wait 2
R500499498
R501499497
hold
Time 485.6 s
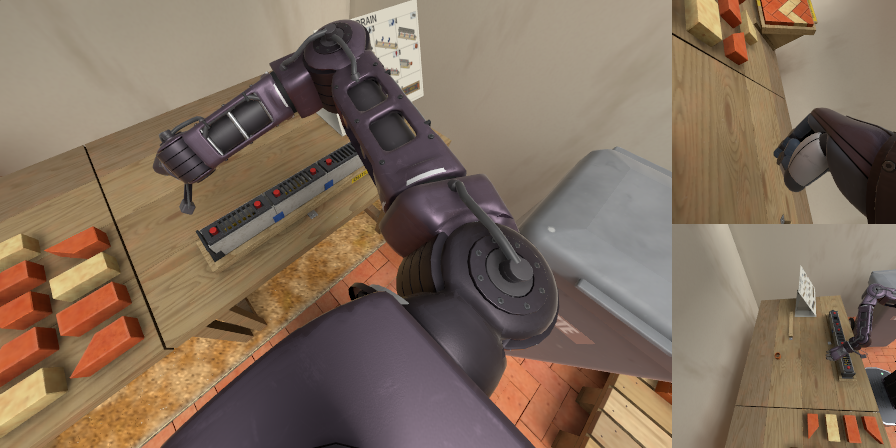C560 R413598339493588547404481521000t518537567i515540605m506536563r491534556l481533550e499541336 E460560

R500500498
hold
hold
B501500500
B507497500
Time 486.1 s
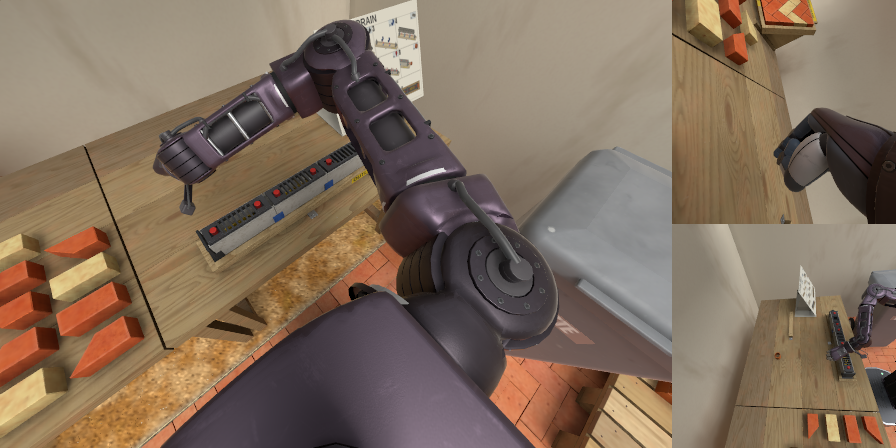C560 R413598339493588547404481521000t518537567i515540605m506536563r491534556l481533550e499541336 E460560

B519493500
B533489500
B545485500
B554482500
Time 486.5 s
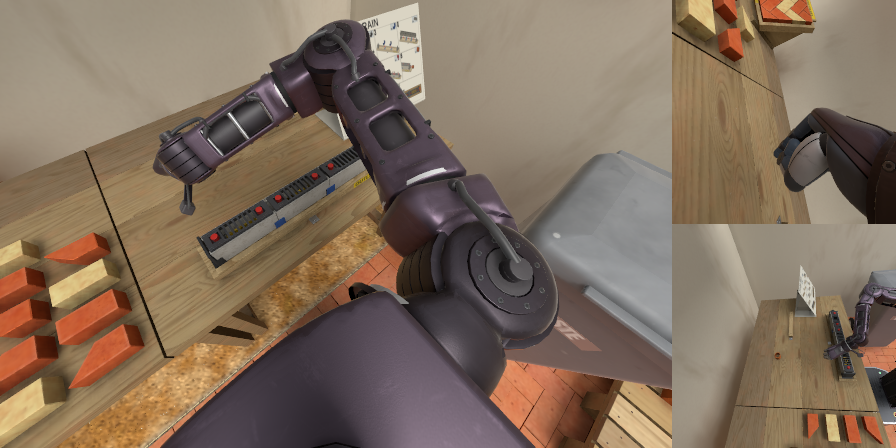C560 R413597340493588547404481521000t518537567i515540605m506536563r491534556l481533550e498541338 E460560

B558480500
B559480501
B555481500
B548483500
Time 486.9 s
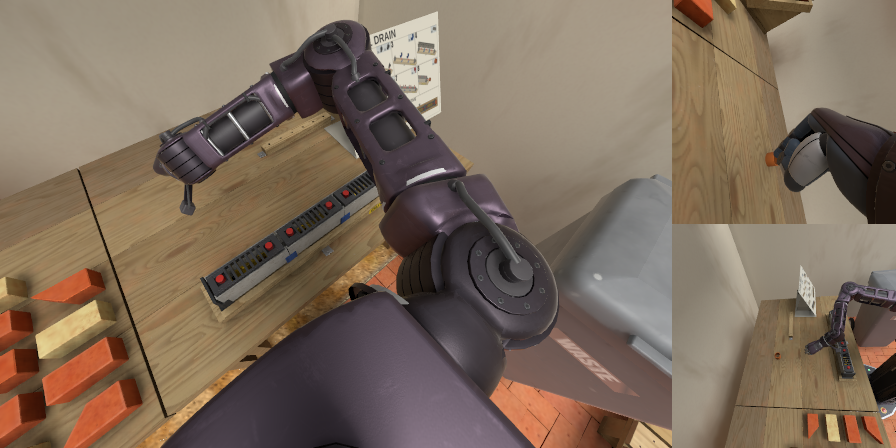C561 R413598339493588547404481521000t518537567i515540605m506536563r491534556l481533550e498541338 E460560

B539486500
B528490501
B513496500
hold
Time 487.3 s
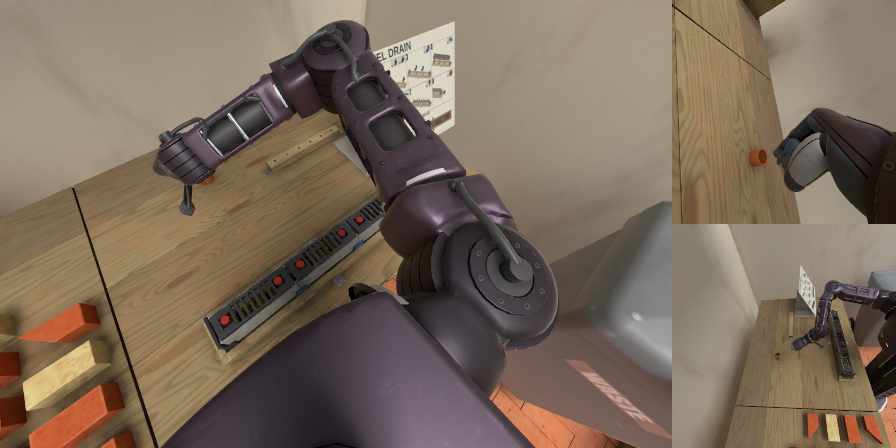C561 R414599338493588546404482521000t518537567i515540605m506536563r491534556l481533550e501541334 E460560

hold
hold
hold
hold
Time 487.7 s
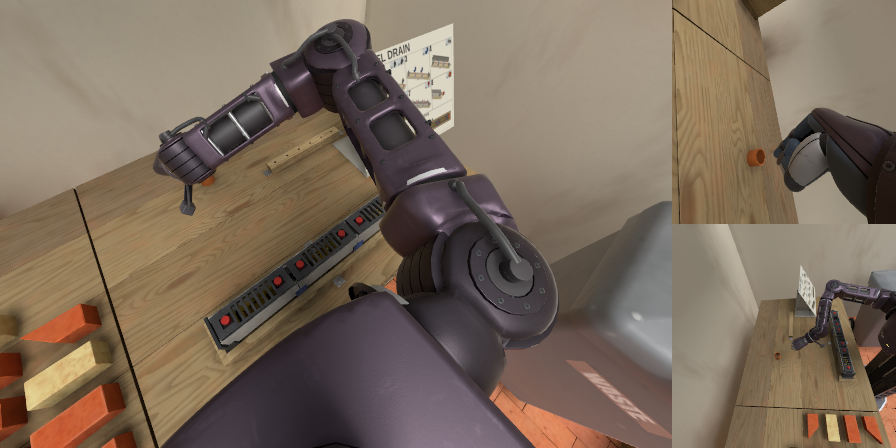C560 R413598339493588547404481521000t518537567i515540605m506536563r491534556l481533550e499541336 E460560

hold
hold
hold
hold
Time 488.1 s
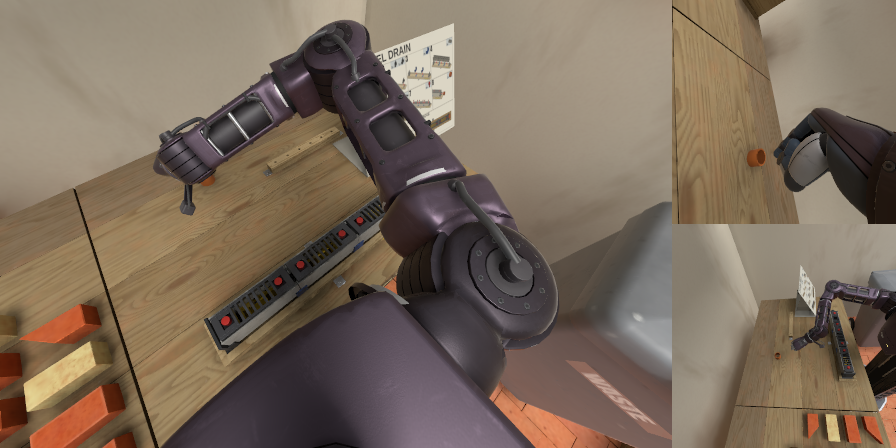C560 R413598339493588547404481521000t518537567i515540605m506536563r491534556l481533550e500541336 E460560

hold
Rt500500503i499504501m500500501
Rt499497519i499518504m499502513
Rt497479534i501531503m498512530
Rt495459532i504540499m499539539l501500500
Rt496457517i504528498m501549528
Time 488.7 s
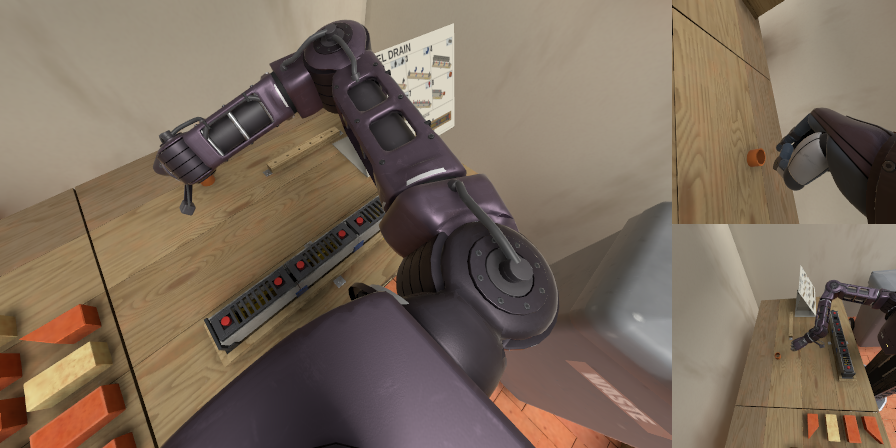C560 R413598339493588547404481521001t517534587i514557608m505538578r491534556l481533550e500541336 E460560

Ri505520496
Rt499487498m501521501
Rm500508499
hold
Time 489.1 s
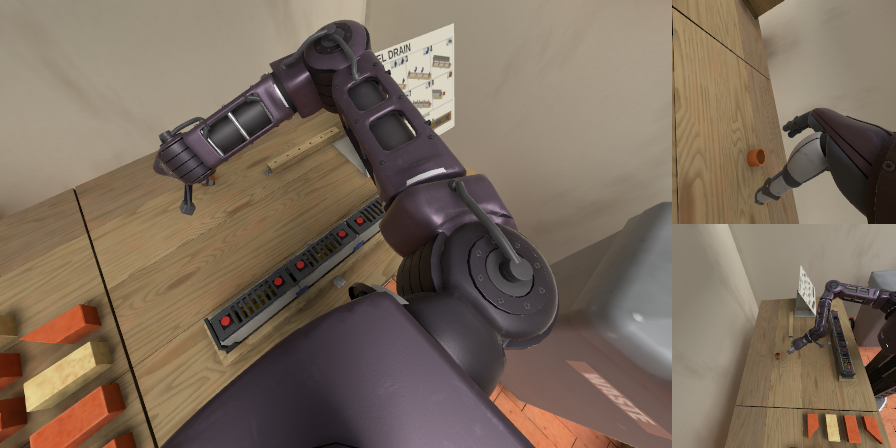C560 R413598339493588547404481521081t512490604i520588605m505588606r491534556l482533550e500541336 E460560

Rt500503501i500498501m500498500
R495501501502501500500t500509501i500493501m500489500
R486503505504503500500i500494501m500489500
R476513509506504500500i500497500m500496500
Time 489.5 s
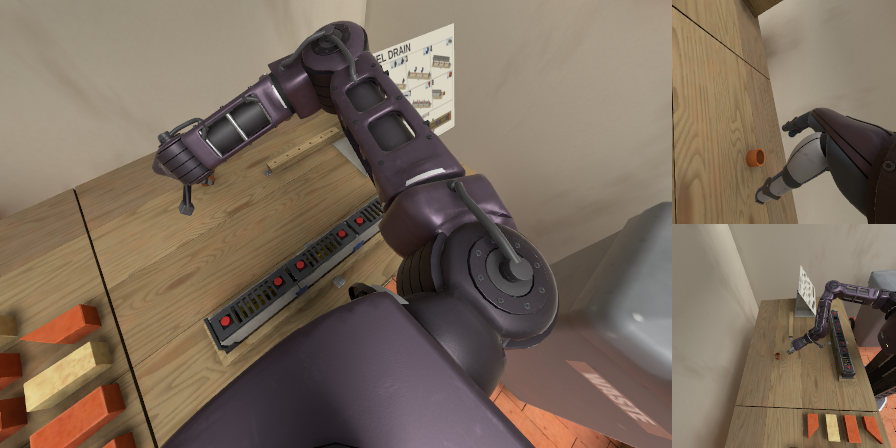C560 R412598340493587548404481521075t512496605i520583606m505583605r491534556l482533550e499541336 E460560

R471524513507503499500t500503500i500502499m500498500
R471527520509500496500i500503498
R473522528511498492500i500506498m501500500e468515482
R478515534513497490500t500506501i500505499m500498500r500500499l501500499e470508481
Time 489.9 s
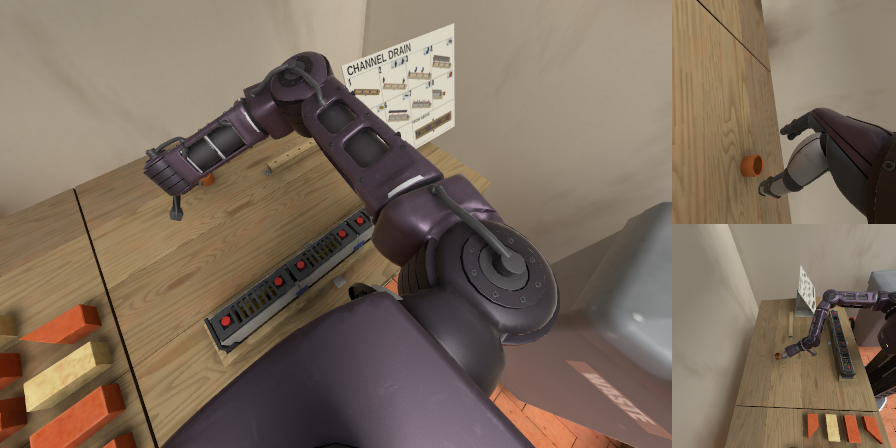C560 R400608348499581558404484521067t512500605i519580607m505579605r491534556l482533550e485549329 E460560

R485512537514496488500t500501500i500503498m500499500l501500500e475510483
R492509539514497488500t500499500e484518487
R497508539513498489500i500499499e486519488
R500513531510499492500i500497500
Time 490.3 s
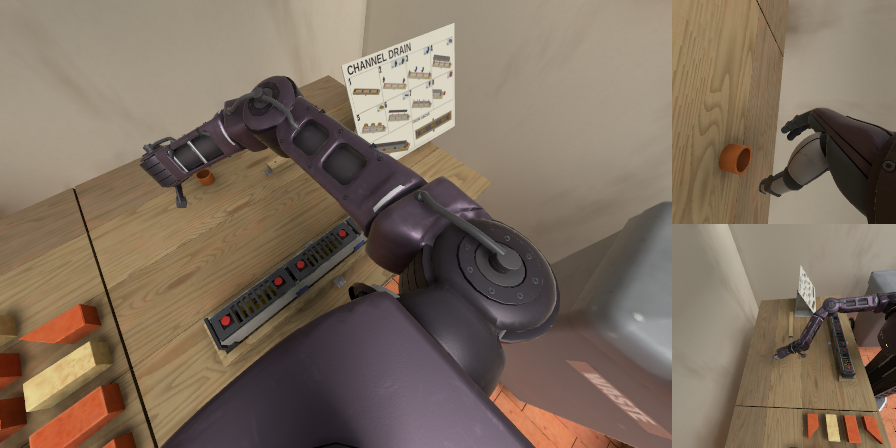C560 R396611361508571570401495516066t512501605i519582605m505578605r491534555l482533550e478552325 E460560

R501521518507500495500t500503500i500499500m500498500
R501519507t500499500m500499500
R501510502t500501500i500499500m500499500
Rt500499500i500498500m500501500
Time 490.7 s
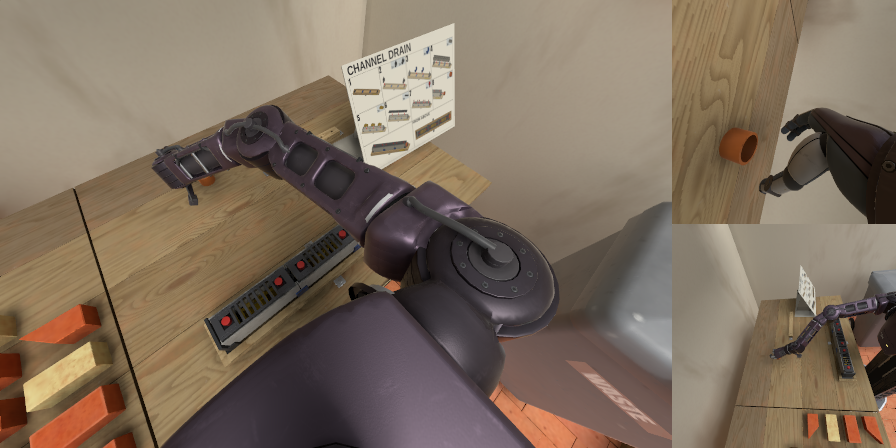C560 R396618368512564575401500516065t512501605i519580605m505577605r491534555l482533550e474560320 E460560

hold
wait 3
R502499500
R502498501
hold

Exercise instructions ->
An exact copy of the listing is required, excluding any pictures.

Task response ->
wait 2
R500499498
R501499497
hold
Time 485.6 s
C560 R413598339493588547404481521000t518537567i515540605m506536563r491534556l481533550e499541336 E460560

R500500498
hold
hold
B501500500
B507497500
Time 486.1 s
C560 R413598339493588547404481521000t518537567i515540605m506536563r491534556l481533550e499541336 E460560

B519493500
B533489500
B545485500
B554482500
Time 486.5 s
C560 R413597340493588547404481521000t518537567i515540605m506536563r491534556l481533550e498541338 E460560

B558480500
B559480501
B555481500
B548483500
Time 486.9 s
C561 R413598339493588547404481521000t518537567i515540605m506536563r491534556l481533550e498541338 E460560

B539486500
B528490501
B513496500
hold
Time 487.3 s
C561 R414599338493588546404482521000t518537567i515540605m506536563r491534556l481533550e501541334 E460560

hold
hold
hold
hold
Time 487.7 s
C560 R413598339493588547404481521000t518537567i515540605m506536563r491534556l481533550e499541336 E460560

hold
hold
hold
hold
Time 488.1 s
C560 R413598339493588547404481521000t518537567i515540605m506536563r491534556l481533550e500541336 E460560

hold
Rt500500503i499504501m500500501
Rt499497519i499518504m499502513
Rt497479534i501531503m498512530
Rt495459532i504540499m499539539l501500500
Rt496457517i504528498m501549528
Time 488.7 s
C560 R413598339493588547404481521001t517534587i514557608m505538578r491534556l481533550e500541336 E460560

Ri505520496
Rt499487498m501521501
Rm500508499
hold
Time 489.1 s
C560 R413598339493588547404481521081t512490604i520588605m505588606r491534556l482533550e500541336 E460560

Rt500503501i500498501m500498500
R495501501502501500500t500509501i500493501m500489500
R486503505504503500500i500494501m500489500
R476513509506504500500i500497500m500496500
Time 489.5 s
C560 R412598340493587548404481521075t512496605i520583606m505583605r491534556l482533550e499541336 E460560

R471524513507503499500t500503500i500502499m500498500
R471527520509500496500i500503498
R473522528511498492500i500506498m501500500e468515482
R478515534513497490500t500506501i500505499m500498500r500500499l501500499e470508481
Time 489.9 s
C560 R400608348499581558404484521067t512500605i519580607m505579605r491534556l482533550e485549329 E460560

R485512537514496488500t500501500i500503498m500499500l501500500e475510483
R492509539514497488500t500499500e484518487
R497508539513498489500i500499499e486519488
R500513531510499492500i500497500
Time 490.3 s
C560 R396611361508571570401495516066t512501605i519582605m505578605r491534555l482533550e478552325 E460560

R501521518507500495500t500503500i500499500m500498500
R501519507t500499500m500499500
R501510502t500501500i500499500m500499500
Rt500499500i500498500m500501500
Time 490.7 s
C560 R396618368512564575401500516065t512501605i519580605m505577605r491534555l482533550e474560320 E460560

hold
wait 3
R502499500
R502498501
hold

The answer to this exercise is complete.